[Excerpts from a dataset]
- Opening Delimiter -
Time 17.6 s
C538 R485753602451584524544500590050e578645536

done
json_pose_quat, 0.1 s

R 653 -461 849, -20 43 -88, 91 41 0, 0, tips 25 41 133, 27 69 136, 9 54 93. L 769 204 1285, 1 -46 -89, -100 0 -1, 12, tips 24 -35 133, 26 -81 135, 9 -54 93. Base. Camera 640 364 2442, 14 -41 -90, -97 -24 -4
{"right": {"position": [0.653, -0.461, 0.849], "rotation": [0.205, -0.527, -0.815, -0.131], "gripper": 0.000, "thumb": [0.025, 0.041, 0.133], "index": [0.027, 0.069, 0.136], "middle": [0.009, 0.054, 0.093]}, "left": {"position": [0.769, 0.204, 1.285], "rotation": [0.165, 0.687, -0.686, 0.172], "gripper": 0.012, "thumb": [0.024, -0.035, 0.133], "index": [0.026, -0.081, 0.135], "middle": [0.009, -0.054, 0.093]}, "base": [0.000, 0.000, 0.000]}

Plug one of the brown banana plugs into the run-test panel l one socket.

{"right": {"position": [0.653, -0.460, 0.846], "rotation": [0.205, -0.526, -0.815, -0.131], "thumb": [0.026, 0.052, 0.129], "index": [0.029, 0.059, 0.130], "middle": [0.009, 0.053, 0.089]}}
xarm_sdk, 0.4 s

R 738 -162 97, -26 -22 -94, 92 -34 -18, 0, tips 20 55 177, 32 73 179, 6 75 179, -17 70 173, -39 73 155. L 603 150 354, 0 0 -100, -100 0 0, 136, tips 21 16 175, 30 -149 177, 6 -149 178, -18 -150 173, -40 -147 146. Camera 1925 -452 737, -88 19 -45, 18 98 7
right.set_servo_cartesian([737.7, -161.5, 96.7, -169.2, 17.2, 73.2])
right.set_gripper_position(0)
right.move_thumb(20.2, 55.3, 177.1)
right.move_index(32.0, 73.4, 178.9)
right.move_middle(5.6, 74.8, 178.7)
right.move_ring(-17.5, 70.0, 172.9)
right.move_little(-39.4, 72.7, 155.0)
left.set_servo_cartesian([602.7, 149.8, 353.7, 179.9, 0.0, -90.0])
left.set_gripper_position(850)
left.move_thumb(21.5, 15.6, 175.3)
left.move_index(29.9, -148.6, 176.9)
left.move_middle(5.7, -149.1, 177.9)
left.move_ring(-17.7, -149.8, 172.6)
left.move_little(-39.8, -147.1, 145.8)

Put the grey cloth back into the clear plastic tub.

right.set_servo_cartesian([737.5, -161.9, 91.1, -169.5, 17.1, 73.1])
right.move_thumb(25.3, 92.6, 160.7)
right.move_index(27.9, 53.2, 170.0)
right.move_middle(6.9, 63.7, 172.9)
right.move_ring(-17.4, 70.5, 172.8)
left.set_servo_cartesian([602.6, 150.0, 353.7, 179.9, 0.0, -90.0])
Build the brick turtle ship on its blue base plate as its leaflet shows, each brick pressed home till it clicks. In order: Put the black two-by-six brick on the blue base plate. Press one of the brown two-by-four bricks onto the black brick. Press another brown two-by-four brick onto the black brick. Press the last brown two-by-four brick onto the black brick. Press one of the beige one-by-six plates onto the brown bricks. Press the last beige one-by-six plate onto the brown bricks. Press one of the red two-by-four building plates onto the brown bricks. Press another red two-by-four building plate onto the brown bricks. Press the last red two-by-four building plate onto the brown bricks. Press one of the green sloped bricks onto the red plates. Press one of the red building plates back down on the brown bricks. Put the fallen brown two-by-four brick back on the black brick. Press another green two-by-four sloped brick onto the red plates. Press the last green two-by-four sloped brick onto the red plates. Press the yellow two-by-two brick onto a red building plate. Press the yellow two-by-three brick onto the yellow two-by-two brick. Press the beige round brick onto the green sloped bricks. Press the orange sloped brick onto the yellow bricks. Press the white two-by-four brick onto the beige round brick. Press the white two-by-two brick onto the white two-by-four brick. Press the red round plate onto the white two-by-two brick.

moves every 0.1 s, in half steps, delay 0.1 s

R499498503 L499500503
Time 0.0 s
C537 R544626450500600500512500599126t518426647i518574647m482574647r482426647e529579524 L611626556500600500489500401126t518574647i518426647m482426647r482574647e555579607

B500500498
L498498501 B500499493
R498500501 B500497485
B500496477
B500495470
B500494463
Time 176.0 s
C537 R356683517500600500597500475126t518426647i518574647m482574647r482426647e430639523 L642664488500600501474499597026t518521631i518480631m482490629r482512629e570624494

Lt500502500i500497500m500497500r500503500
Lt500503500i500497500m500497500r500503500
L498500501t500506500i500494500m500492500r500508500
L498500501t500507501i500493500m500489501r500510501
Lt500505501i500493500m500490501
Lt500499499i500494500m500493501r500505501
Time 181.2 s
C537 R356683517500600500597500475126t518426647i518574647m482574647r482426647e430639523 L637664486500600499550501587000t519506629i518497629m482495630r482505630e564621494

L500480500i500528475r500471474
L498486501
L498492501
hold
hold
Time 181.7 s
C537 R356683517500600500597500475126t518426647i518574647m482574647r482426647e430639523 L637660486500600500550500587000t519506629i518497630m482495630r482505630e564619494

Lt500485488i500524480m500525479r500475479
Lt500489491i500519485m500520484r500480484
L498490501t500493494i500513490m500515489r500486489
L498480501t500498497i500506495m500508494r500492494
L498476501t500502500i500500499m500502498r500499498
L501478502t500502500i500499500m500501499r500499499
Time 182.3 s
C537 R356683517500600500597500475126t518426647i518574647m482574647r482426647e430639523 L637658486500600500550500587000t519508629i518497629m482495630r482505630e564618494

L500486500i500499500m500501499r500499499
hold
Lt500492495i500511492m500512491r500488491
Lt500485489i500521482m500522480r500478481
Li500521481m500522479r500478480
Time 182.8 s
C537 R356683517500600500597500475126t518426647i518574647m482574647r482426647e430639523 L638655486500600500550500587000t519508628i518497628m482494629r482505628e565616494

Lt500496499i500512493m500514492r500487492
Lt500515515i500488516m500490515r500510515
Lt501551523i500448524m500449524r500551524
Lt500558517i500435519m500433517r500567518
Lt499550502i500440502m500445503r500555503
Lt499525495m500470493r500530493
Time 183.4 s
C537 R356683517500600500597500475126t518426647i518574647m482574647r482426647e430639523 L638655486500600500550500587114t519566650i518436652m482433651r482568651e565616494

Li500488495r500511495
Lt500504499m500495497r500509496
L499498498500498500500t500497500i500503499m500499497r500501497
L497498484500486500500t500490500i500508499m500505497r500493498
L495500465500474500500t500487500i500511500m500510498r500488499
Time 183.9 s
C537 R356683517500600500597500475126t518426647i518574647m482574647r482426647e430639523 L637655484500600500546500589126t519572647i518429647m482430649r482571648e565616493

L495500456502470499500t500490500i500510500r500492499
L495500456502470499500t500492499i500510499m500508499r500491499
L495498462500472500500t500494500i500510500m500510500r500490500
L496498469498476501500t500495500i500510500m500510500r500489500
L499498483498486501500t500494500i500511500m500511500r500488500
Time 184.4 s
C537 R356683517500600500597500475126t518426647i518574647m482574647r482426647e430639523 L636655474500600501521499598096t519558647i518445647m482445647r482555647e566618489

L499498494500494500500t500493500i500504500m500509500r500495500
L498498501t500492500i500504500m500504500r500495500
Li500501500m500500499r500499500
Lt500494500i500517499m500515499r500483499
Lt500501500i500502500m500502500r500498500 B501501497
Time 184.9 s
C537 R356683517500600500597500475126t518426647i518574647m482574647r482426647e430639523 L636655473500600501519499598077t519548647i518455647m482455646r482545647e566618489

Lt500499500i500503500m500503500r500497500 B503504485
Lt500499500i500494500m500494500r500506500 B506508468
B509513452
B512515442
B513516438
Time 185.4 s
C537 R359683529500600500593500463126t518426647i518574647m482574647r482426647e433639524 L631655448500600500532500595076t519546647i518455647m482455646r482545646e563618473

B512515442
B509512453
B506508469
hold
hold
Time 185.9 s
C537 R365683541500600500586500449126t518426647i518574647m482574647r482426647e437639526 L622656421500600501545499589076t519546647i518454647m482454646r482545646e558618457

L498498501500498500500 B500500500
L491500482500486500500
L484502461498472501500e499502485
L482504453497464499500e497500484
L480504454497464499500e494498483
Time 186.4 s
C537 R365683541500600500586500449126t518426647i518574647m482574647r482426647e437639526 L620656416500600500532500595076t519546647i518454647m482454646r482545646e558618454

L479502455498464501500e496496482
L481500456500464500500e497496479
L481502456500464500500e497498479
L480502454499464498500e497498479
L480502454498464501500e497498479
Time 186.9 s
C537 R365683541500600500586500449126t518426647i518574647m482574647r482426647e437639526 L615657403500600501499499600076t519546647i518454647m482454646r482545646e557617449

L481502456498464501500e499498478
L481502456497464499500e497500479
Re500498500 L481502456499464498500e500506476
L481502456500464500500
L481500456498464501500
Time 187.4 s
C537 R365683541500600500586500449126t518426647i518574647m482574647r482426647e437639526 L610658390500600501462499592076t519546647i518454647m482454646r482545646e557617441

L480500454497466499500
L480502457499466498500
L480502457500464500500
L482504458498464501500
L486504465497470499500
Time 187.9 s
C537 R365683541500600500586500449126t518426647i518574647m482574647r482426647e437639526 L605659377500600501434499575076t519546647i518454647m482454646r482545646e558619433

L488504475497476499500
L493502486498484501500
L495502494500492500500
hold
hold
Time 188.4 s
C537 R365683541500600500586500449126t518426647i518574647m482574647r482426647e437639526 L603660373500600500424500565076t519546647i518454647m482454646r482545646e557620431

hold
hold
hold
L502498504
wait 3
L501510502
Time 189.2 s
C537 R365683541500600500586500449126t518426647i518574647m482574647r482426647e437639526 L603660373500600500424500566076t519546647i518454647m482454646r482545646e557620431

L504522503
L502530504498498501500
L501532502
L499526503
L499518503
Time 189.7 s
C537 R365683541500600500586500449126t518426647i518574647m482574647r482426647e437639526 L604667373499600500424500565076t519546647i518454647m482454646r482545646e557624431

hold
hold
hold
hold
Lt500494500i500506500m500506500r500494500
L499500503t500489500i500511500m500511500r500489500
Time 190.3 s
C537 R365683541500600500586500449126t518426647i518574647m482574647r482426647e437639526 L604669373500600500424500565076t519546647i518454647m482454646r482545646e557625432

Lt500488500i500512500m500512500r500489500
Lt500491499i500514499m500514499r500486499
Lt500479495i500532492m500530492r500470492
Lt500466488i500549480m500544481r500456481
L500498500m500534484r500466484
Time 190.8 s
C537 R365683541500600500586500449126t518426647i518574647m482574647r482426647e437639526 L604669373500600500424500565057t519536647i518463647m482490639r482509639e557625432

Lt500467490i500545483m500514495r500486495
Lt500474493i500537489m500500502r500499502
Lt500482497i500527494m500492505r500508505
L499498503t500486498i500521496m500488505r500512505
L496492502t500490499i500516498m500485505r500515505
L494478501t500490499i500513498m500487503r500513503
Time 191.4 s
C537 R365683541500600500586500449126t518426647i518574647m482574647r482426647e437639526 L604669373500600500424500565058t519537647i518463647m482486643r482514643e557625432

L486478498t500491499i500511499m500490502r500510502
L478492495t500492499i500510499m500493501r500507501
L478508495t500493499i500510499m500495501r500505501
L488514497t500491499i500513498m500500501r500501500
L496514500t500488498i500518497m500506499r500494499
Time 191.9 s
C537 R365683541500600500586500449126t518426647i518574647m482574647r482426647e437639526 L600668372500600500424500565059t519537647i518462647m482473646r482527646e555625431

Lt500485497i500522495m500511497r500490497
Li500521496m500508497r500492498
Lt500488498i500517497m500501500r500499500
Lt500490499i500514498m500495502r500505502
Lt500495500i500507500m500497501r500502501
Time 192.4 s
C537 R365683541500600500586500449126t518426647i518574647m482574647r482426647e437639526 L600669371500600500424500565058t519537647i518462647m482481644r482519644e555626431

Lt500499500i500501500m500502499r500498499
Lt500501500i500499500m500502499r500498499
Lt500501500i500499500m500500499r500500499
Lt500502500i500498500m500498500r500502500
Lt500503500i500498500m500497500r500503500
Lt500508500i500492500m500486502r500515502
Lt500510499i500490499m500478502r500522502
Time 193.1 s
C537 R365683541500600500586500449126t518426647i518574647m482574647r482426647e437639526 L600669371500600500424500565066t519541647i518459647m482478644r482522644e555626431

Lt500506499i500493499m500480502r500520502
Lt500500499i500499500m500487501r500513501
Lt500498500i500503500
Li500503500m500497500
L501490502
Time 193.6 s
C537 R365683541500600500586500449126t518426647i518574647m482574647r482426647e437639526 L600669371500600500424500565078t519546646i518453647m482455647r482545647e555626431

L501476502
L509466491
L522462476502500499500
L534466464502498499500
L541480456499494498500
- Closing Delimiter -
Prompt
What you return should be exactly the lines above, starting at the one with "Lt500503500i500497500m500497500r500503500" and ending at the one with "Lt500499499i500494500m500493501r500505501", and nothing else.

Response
Lt500503500i500497500m500497500r500503500
L498500501t500506500i500494500m500492500r500508500
L498500501t500507501i500493500m500489501r500510501
Lt500505501i500493500m500490501
Lt500499499i500494500m500493501r500505501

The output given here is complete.